I too, eat America

Samut Sakhon, Thailand: February 2011

Sing to me, O America, a meal song. Of fast food joints draped in neon light, or fryers still hissing. Sing to me of the slow drip of ketchup from the stained red bottle. Sing to me of mall food courts—of burrito shops beside sushi beside pizza beside hot dogs. I will sing to you the song of the expatriate.

I will sing to you of the expatriate living in a small town in Thailand. Of the endless homogeny of cuisine. I will sing a song of rice, grains and grains clumped on the end of a spoon, mingled with vegetables, with the nascent taste of meat stirred in. I will sing to you of woks hissing on open stoves, cleavers falling with steady thwacks, of plastic plates and metal cups, of blocks of ice chopped by hand with the silver blade of the machete. I will sing to you of kao pad gai, of khai jeow moo, of pad thai my plaa, of caffe yin on the dull blue mornings before the sun has fully risen.

O America, can you know the taste of butter? You eat it every day. I will tell you of the taste of butter after weeks and weeks of none. I will tell of its slow seep into the bread, of my knife’s slow dance over the surface, spreading it thicker and thicker. I will tell you of the rich, heady, salty, pure yellowness of it on my tongue. I will tell you of the Fall mornings that taste conjured, the sound of toast springing from a toaster so suddenly sorely missed.

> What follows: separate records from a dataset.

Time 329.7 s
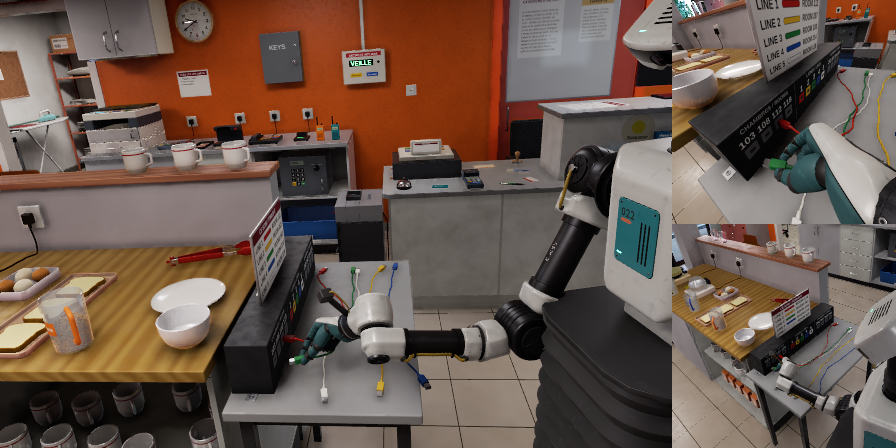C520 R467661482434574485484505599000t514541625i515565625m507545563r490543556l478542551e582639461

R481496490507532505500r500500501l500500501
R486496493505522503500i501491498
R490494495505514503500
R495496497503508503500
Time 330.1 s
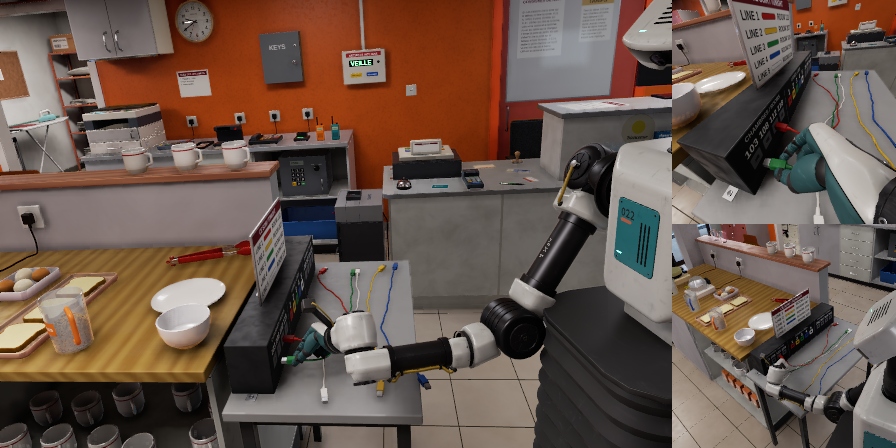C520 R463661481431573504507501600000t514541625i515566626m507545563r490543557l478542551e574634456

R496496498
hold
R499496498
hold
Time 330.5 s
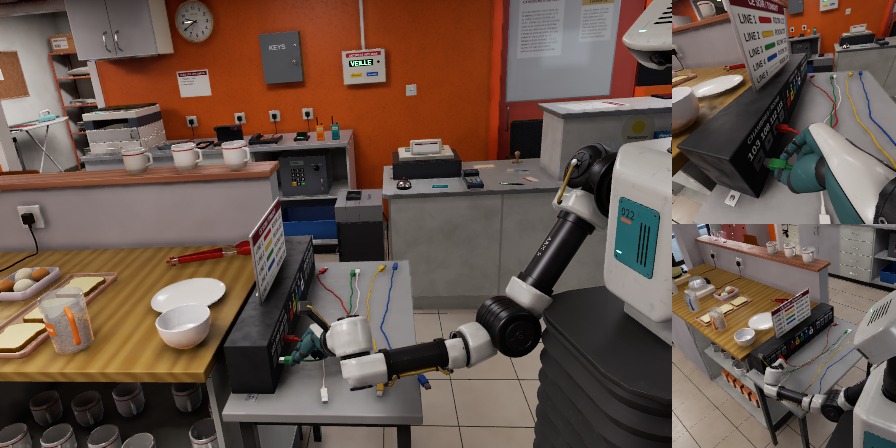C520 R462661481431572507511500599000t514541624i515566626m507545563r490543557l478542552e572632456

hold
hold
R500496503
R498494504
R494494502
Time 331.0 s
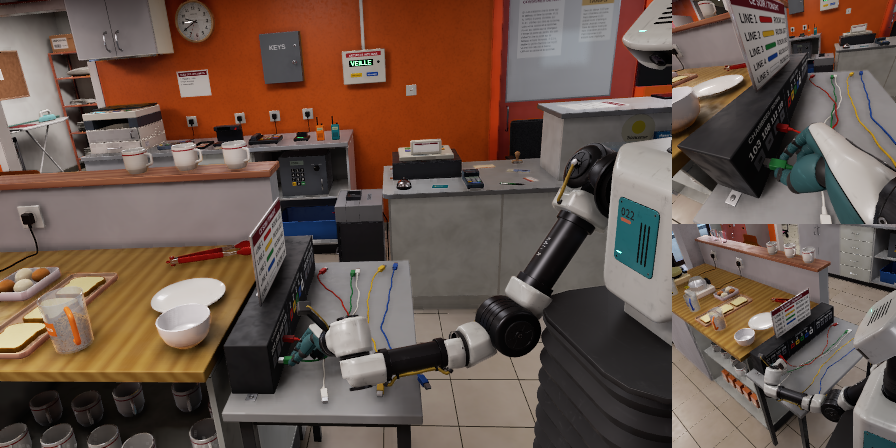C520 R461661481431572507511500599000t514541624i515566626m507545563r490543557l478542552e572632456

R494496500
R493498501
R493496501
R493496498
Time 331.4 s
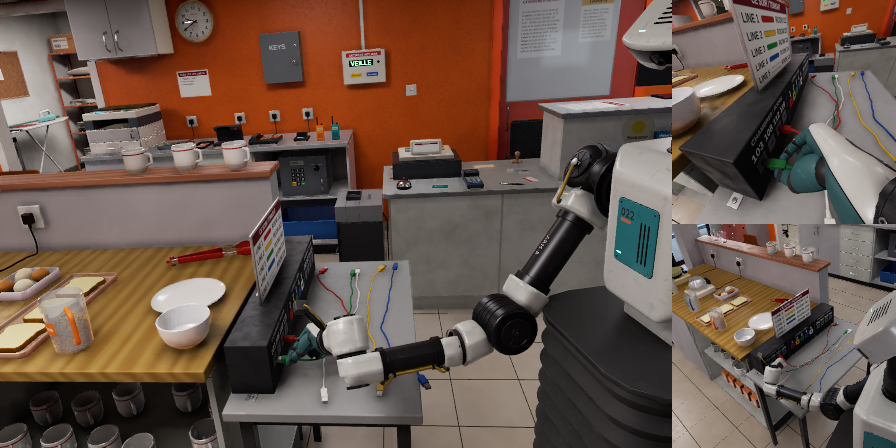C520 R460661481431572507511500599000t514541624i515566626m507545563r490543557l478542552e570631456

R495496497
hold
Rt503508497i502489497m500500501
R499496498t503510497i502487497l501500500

O America, can you know the taste of cheese? Of pizza? Of hamburgers? Of chicken strips, battered in eleven secret herbs and served with French fries? Can you know the taste of pot roast, meat melting in your mouth? Of salt, of pepper? I can tell you of spice—chili flakes redder than setting suns, oils that flare and flame on the tongue. I can tell you of walks, choking on the passing sharp zing of a pepper thrown into a pot, of crying on sidewalks amidst billowing steam, a ragged tearing in my throat. The sudden, brilliant need for water. For ice. For piles of soft white rice to pull the taste. For cucumbers, as green and pale as new grass.

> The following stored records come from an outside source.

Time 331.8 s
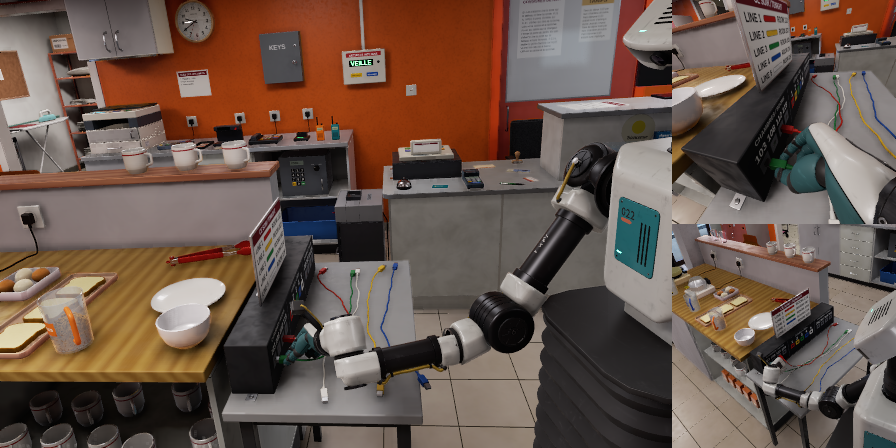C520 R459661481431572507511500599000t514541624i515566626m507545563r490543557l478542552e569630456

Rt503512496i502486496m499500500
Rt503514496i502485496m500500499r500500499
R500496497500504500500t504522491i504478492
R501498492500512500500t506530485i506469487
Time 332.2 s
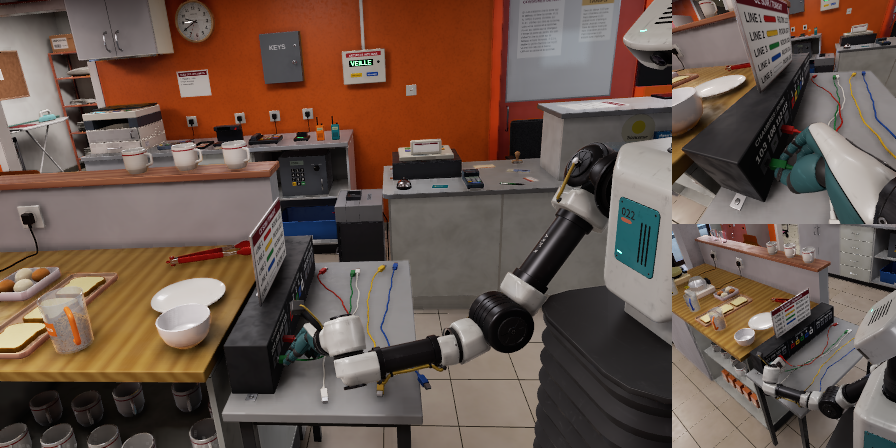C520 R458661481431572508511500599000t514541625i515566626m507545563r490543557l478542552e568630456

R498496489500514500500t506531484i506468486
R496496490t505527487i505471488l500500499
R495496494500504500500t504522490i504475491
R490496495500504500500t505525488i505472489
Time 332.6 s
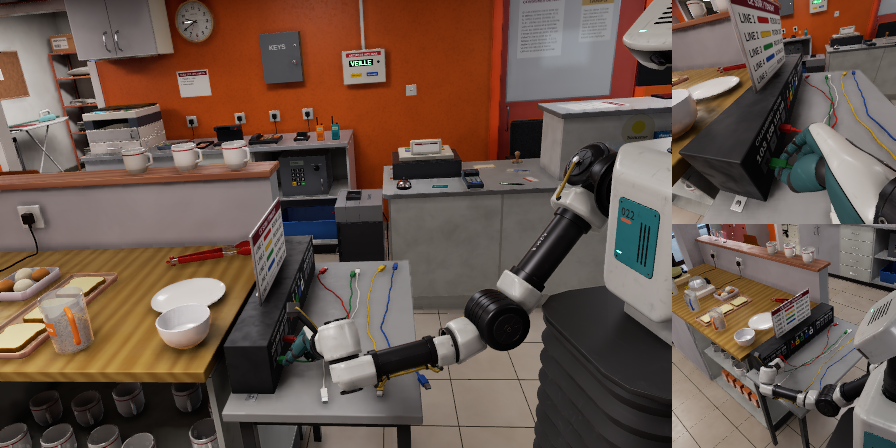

I will sing to you of my old spice cabinet. Of the rows of glass jars so neatly contained. Of cinnamon and nutmeg that fell in brown clumps. Of oregano—hanging in the air as I crumbled it into a pot. Of black pepper and olive oil, grainy and slippery on a slab of raw meat. Of flavors wide and diverse as the people who brought them, who cultivated them on the turf of countries far from you…Sing to me, America! Of diversity.

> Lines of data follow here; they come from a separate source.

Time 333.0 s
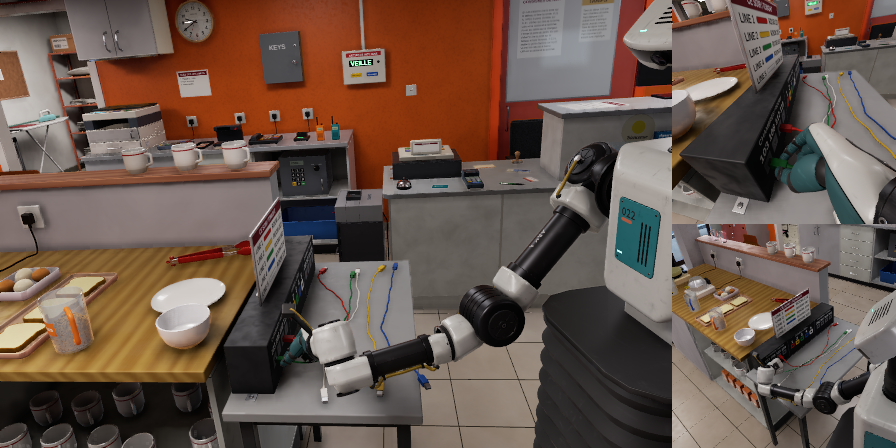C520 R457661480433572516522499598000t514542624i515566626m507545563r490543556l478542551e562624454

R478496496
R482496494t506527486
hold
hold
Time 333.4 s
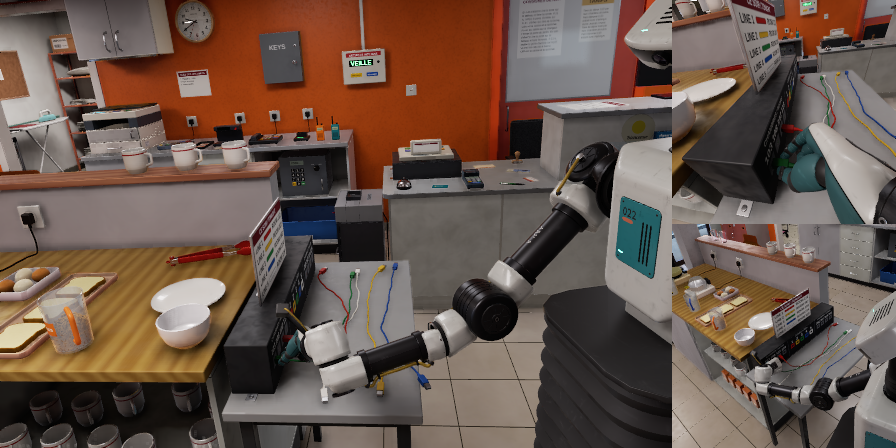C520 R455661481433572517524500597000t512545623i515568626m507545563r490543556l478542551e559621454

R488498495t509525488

My dreams are haunted by America. In my previous trips abroad, I learned the ups and downs of my country from afar. I learned the way Europe sees it, the way Asia sees it, how rich countries see it differently than poor countries. But in Thailand, I surprised myself by becoming patriotic. In a country where diversity is a rarity, the range of America—from people to cities to food to opinions—became something fresh and beautiful, something that I can acknowledge I took for granted before. At night I dream of city sidewalks, of brick brownstones and Califonia stucco. I dream of cacti and salt flats and red rock and forests. I dream of sand and pine trees and snow drifts and maples. I dream of color spectrums. Of celebrations that toast Dia de las Muertas and Christmas and Kwanzaa and Independence Day, riots of color and song.

I miss the homeland because I miss variety, and while I toast to Thailand’s harboring me here for lo these seven months, for introducing me to so many spices and dishes and people and ideas, it will be good to be home.